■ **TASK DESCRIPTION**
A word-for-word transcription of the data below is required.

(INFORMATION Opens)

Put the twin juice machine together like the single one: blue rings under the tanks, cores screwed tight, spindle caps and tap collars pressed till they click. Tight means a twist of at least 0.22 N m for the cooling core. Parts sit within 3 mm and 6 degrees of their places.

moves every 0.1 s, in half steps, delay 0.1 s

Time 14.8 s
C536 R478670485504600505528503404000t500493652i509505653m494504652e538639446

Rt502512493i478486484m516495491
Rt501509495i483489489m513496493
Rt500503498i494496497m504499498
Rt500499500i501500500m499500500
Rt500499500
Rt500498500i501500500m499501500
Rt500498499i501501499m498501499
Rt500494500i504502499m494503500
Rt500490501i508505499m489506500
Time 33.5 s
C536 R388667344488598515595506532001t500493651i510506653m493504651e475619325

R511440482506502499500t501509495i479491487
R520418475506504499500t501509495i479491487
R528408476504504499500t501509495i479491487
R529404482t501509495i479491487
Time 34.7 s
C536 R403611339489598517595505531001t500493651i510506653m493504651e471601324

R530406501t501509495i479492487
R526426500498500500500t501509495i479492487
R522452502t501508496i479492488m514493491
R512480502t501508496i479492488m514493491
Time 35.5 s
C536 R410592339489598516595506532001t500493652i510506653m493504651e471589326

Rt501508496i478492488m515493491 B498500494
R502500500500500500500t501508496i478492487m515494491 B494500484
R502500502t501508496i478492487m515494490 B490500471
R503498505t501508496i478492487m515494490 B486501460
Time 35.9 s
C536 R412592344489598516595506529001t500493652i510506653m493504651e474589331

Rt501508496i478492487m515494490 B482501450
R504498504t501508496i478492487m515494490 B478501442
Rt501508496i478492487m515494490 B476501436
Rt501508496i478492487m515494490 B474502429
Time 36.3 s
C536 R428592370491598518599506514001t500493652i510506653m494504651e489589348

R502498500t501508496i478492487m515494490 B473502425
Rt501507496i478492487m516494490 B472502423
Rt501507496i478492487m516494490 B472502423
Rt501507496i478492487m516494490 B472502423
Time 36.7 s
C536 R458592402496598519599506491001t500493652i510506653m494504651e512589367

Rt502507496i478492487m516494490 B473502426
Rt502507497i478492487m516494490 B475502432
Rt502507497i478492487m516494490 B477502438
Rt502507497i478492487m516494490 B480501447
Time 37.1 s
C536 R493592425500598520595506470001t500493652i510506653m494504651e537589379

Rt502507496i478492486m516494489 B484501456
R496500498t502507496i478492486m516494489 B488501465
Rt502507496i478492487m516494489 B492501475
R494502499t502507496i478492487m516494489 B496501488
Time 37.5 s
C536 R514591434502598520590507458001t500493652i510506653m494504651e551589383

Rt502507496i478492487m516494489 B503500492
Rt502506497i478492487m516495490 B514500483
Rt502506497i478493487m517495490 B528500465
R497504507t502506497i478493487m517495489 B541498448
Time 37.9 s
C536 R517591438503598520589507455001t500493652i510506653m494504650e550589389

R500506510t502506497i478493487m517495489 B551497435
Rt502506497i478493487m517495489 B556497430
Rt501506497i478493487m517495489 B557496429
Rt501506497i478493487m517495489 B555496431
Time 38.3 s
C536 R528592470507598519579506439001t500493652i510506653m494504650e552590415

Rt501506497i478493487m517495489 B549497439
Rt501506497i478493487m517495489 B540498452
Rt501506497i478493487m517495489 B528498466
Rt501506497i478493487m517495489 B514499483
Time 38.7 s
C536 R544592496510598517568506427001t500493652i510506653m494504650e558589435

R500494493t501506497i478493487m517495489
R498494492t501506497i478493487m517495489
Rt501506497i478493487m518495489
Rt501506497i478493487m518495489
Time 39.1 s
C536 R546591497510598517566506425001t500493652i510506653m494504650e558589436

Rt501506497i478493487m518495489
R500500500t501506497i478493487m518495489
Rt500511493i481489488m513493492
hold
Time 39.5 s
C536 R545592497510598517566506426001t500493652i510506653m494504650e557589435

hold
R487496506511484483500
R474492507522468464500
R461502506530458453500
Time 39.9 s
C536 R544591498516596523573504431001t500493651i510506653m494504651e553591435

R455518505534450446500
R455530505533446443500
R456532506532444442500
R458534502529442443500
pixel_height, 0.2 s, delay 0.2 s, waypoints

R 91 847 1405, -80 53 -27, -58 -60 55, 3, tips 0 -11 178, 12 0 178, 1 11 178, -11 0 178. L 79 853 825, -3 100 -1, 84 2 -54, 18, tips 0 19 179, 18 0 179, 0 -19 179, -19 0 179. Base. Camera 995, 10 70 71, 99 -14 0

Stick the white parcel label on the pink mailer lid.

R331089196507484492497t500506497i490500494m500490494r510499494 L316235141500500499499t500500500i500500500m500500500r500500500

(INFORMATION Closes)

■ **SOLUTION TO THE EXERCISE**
Put the twin juice machine together like the single one: blue rings under the tanks, cores screwed tight, spindle caps and tap collars pressed till they click. Tight means a twist of at least 0.22 N m for the cooling core. Parts sit within 3 mm and 6 degrees of their places.

moves every 0.1 s, in half steps, delay 0.1 s

Time 14.8 s
C536 R478670485504600505528503404000t500493652i509505653m494504652e538639446

Rt502512493i478486484m516495491
Rt501509495i483489489m513496493
Rt500503498i494496497m504499498
Rt500499500i501500500m499500500
Rt500499500
Rt500498500i501500500m499501500
Rt500498499i501501499m498501499
Rt500494500i504502499m494503500
Rt500490501i508505499m489506500
Time 33.5 s
C536 R388667344488598515595506532001t500493651i510506653m493504651e475619325

R511440482506502499500t501509495i479491487
R520418475506504499500t501509495i479491487
R528408476504504499500t501509495i479491487
R529404482t501509495i479491487
Time 34.7 s
C536 R403611339489598517595505531001t500493651i510506653m493504651e471601324

R530406501t501509495i479492487
R526426500498500500500t501509495i479492487
R522452502t501508496i479492488m514493491
R512480502t501508496i479492488m514493491
Time 35.5 s
C536 R410592339489598516595506532001t500493652i510506653m493504651e471589326

Rt501508496i478492488m515493491 B498500494
R502500500500500500500t501508496i478492487m515494491 B494500484
R502500502t501508496i478492487m515494490 B490500471
R503498505t501508496i478492487m515494490 B486501460
Time 35.9 s
C536 R412592344489598516595506529001t500493652i510506653m493504651e474589331

Rt501508496i478492487m515494490 B482501450
R504498504t501508496i478492487m515494490 B478501442
Rt501508496i478492487m515494490 B476501436
Rt501508496i478492487m515494490 B474502429
Time 36.3 s
C536 R428592370491598518599506514001t500493652i510506653m494504651e489589348

R502498500t501508496i478492487m515494490 B473502425
Rt501507496i478492487m516494490 B472502423
Rt501507496i478492487m516494490 B472502423
Rt501507496i478492487m516494490 B472502423
Time 36.7 s
C536 R458592402496598519599506491001t500493652i510506653m494504651e512589367

Rt502507496i478492487m516494490 B473502426
Rt502507497i478492487m516494490 B475502432
Rt502507497i478492487m516494490 B477502438
Rt502507497i478492487m516494490 B480501447
Time 37.1 s
C536 R493592425500598520595506470001t500493652i510506653m494504651e537589379

Rt502507496i478492486m516494489 B484501456
R496500498t502507496i478492486m516494489 B488501465
Rt502507496i478492487m516494489 B492501475
R494502499t502507496i478492487m516494489 B496501488
Time 37.5 s
C536 R514591434502598520590507458001t500493652i510506653m494504651e551589383

Rt502507496i478492487m516494489 B503500492
Rt502506497i478492487m516495490 B514500483
Rt502506497i478493487m517495490 B528500465
R497504507t502506497i478493487m517495489 B541498448
Time 37.9 s
C536 R517591438503598520589507455001t500493652i510506653m494504650e550589389

R500506510t502506497i478493487m517495489 B551497435
Rt502506497i478493487m517495489 B556497430
Rt501506497i478493487m517495489 B557496429
Rt501506497i478493487m517495489 B555496431
Time 38.3 s
C536 R528592470507598519579506439001t500493652i510506653m494504650e552590415

Rt501506497i478493487m517495489 B549497439
Rt501506497i478493487m517495489 B540498452
Rt501506497i478493487m517495489 B528498466
Rt501506497i478493487m517495489 B514499483
Time 38.7 s
C536 R544592496510598517568506427001t500493652i510506653m494504650e558589435

R500494493t501506497i478493487m517495489
R498494492t501506497i478493487m517495489
Rt501506497i478493487m518495489
Rt501506497i478493487m518495489
Time 39.1 s
C536 R546591497510598517566506425001t500493652i510506653m494504650e558589436

Rt501506497i478493487m518495489
R500500500t501506497i478493487m518495489
Rt500511493i481489488m513493492
hold
Time 39.5 s
C536 R545592497510598517566506426001t500493652i510506653m494504650e557589435

hold
R487496506511484483500
R474492507522468464500
R461502506530458453500
Time 39.9 s
C536 R544591498516596523573504431001t500493651i510506653m494504651e553591435

R455518505534450446500
R455530505533446443500
R456532506532444442500
R458534502529442443500
pixel_height, 0.2 s, delay 0.2 s, waypoints

R 91 847 1405, -80 53 -27, -58 -60 55, 3, tips 0 -11 178, 12 0 178, 1 11 178, -11 0 178. L 79 853 825, -3 100 -1, 84 2 -54, 18, tips 0 19 179, 18 0 179, 0 -19 179, -19 0 179. Base. Camera 995, 10 70 71, 99 -14 0

Stick the white parcel label on the pink mailer lid.

R331089196507484492497t500506497i490500494m500490494r510499494 L316235141500500499499t500500500i500500500m500500500r500500500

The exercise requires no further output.